Last month, the non-commercial BDC proposed to tender up to 5% of its shares, as is customary for such entities. It faced a withdrawal of about 4.1% in the previous period.

BlackRock shares fell 8.3% on Friday, while stocks of alternative asset managers including KKR & Co. and Ares Management Corp. Also cooled, as they are coming off their worst start to a year in a decade.

Private credit funds are fueling a wave of calls for bailouts as anger grows over the industry’s exposure to lending practices and businesses that could be powered by artificial intelligence. HPS Investment Partners, among the largest alternative credit managers, was acquired by BlackRock last year as part of its expansion into private equity.
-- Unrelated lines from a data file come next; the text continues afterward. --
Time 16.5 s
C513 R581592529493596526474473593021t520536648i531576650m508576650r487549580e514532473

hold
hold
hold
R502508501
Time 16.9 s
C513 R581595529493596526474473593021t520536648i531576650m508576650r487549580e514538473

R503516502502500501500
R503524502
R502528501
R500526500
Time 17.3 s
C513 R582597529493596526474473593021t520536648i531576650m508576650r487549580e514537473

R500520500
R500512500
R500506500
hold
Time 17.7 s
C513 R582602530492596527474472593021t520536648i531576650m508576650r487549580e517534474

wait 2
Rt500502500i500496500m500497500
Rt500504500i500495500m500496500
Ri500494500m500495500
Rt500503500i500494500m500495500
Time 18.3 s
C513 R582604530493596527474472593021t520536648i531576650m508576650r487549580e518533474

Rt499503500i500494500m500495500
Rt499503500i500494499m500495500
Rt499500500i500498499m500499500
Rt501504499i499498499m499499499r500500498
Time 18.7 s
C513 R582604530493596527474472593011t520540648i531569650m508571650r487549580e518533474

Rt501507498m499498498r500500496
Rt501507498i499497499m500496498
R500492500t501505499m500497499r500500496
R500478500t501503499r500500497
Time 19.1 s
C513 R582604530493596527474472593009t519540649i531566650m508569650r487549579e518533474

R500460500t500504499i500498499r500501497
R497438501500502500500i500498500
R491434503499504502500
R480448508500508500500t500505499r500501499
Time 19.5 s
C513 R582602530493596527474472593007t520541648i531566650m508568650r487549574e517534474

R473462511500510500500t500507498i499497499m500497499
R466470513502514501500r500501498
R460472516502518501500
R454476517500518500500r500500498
HPS executives said on Friday that the move to limit exposure would help the fund buy into “compelling investment opportunities” amid uncertainty and volatility.

With redemption demand exceeding the normal 5% threshold, companies such as BlackRock are facing tough decisions about whether to offer liquidity to clients, Glenn Shore of Evercore ISI wrote in a note.

“HPS’s decision to hold the line at 5% is correct because it preserves the integrity of the non-trading vehicle, prevents the fund from being a forced seller of assets, and avoids excessive leverage.” Schorr wrote. “Semi-liquid funds are designed and marketed as products that offer limited liquidity, particularly in times of stress.”

BlackRock’s private credit fund, with assets of about $2.2 billion at the end of the year, also revealed on Friday that it had asked investors to buy back 4.5% of their shares. The vehicle, called the BlackRock Private Credit Fund, will meet all these demands.

Other asset managers like HLEND have taken steps to prevent gating withdrawals.

Earlier this week, Blackstone Inc.’s flagship private credit fund met a record tender offer of 7.9% of its shares, partly due to the company and its employees holding off some exits.

In January, Blue Owl Capital Inc. It allowed investors to cash in about $527 million in shares in a technology-focused fund, or roughly 15% of the fund’s net assets.

— with assistance from Silas Brown and Peter Eichenbaum.